Now in its third edition, the biennial Global Sustainable Investment Review is the only report presenting results from Europe, the United States, Canada, Asia, Japan, and Australia and New Zealand. The report draws on in-depth regional and national reports from GSIA members—Eurosif, Responsible Investment Association Australasia, RIA Canada and US SIF—as well as data and insights from the Principles for Responsible Investment, JSIF (Japan), LatinSIF and the African Investing for Impact Barometer. Together, these resources provide data points, insights, analysis and examples of the shape of sustainable investing worldwide.

The Global Sustainable Investment Review 2016 was made possible through the generosity of the report sponsor, Bloomberg.

About The Global Sustainable Investment Alliance  The Global Sustainable Investment Alliance (GSIA) is a collaboration of membership-based sustainable investment organizations around the world.

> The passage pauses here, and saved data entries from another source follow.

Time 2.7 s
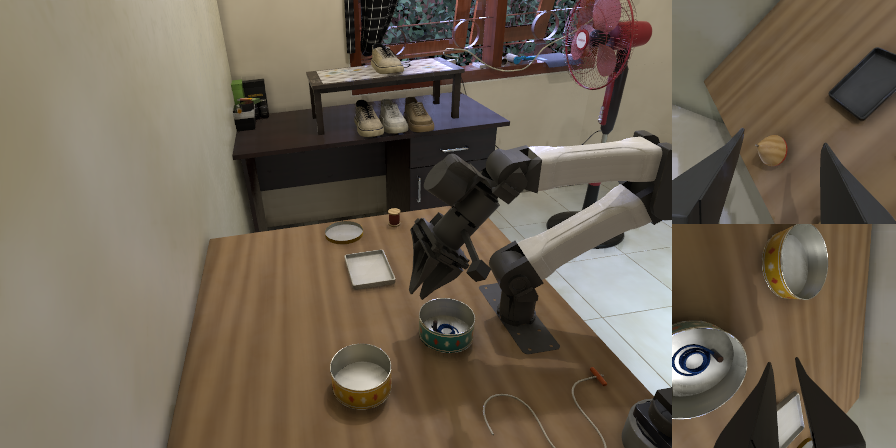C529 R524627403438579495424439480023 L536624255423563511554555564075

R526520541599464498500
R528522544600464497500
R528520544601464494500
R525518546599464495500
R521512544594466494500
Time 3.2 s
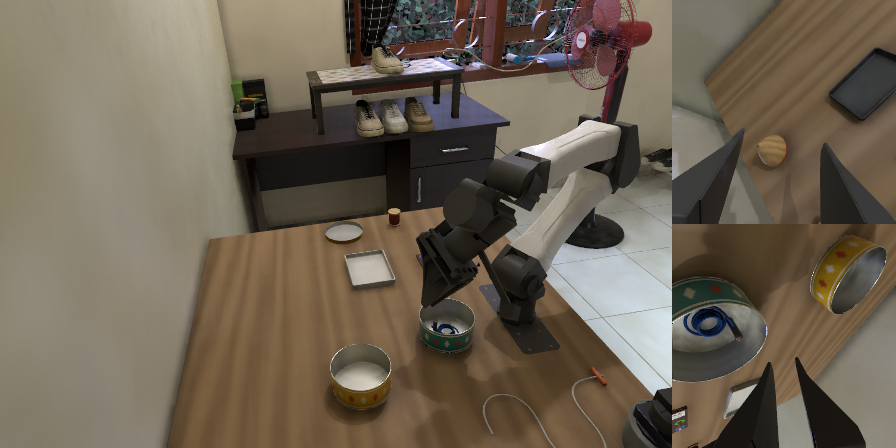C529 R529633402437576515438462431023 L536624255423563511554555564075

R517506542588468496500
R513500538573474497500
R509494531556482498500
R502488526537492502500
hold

It includes US SIF, UK SIF, Eurosif, RIA Canada, VBDO (Netherlands) and the Responsible Investment Association Australasia (RIAA). The GSIA’s mission is to deepen and expand the practice of sustainable, responsible and impact investing through intentional international collaboration. Our vision is a world where sustainable investment is integrated into financial systems and the investment chain and where all regions of the world have coverage by vigorous membership based institutions that represent and advance the sustainable investment community.